In terms of French theatre, you can just about get away with Moliere, but Racine or Corneille do not exactly guarantee bums on seats. For British audiences, with the exception of Neil Bartlett and Mike Alfreds's hilarious production of The Game of Love and Chance a few years ago, the 18th century playwright Marivaux is also a virtually unknown quantity. But now, like buses, two of his plays have come along at once. The ambitious French Theatre season, the largest ever French cultural event in this country, opened with due fanfare (the national anthem and `La Marseillaise', since you ask) at the National Theatre with Les Fausses Confidences by the Comedie-Francaise. Four weeks later it was La Dispute.

Advance word had it that Stanislas Nordey was France's answer to Stephen Daldry, to which one can only respond, "What was the question?" Daldry is noted for the boldness of his conceptions and his dramatic design sense. On the evidence of this production, Nordey shares his control of space, but in most other respects, I'm not sure that either of them would welcome the comparison.
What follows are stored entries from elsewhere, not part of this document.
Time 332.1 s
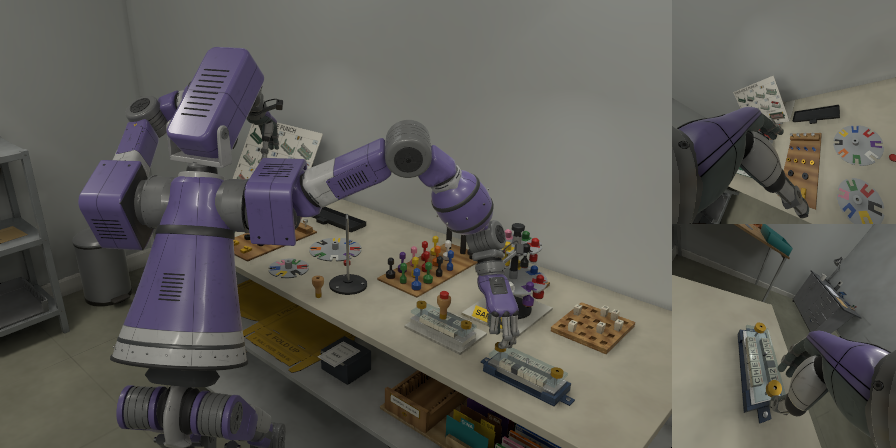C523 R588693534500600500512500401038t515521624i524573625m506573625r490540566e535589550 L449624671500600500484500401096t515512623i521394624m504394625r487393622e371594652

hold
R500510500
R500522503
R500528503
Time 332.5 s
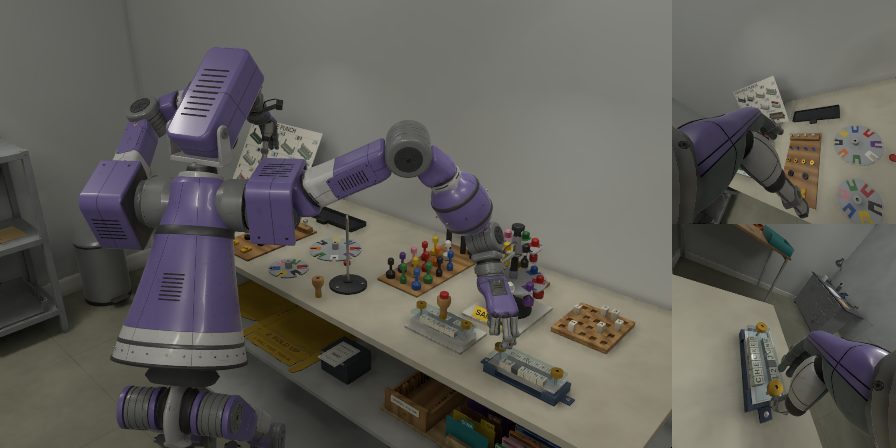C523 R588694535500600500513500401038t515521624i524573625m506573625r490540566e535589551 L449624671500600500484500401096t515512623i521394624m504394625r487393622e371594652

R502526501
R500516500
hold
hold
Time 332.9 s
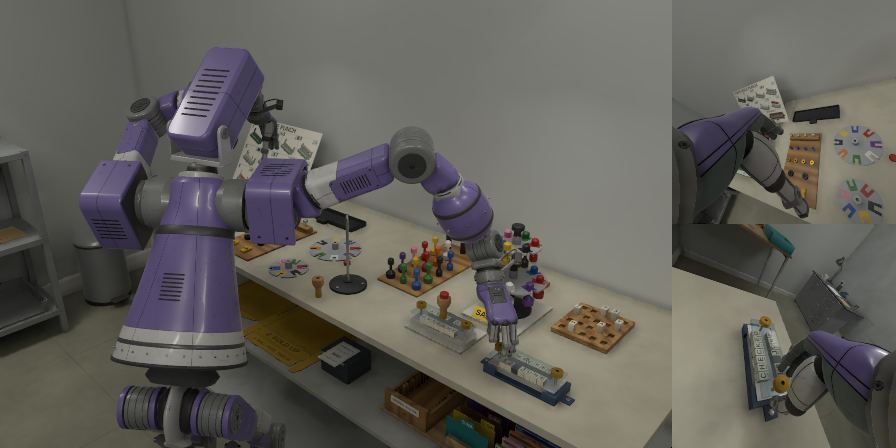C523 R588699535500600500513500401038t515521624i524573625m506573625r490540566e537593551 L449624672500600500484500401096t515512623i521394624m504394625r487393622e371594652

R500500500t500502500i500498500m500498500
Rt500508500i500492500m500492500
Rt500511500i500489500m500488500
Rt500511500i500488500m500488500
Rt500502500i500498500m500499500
At the heart of the evening, Nordey directed and appeared in Marivaux's striking comedy about a prince and his lover, Hermiane, witnessing a dramatic experiment in which two men and two women, raised in ignorance of the opposite sex (or indeed, of anyone else at all), are brought together to discover which sex is more faithful by nature.

Dressed only in old shabby raincoats on an empty stage surrounded by black drapes, the actors had a dance-like physicality almost entirely absent from classic theatre in this country, which was not only apt for the extremes of emotions, but invigorating to watch.

The downside was that it was bookended by a spot of metaphysics. Let me rephrase that: by two hours of metaphysics. Nordey began and ended with tracts contextualising fidelity in the age of Aids. The self-consciously repetitive, baldly staged opening speech on the nature of dying trembled on the border between monologue and monotony. The tortuous 40-minute closing section on love, pain and the whole damn thing toppled over entirely.

Intellectually, there was a case to be made, but theatrically? Stark address from a stage stripped to the back wall is hardly eye-opening (an urgently needed activity when many around me were nearer to eye-closing). Any dramatic impact the piece had made disappeared under the law of diminishing returns. Even for French speakers, there was more activity on the surtitle screen than on stage.